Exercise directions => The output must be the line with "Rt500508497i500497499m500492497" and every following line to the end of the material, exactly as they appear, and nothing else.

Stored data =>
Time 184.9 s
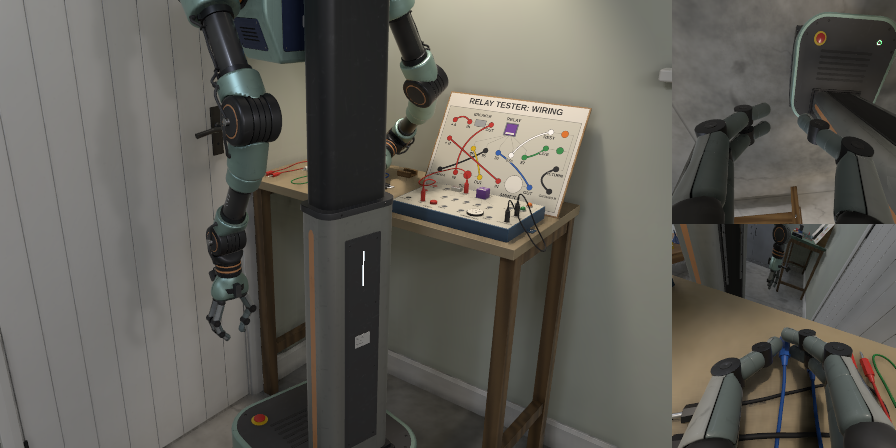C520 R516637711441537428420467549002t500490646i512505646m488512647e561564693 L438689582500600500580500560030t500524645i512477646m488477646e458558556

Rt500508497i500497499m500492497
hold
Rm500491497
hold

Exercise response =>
Rt500508497i500497499m500492497
hold
Rm500491497
hold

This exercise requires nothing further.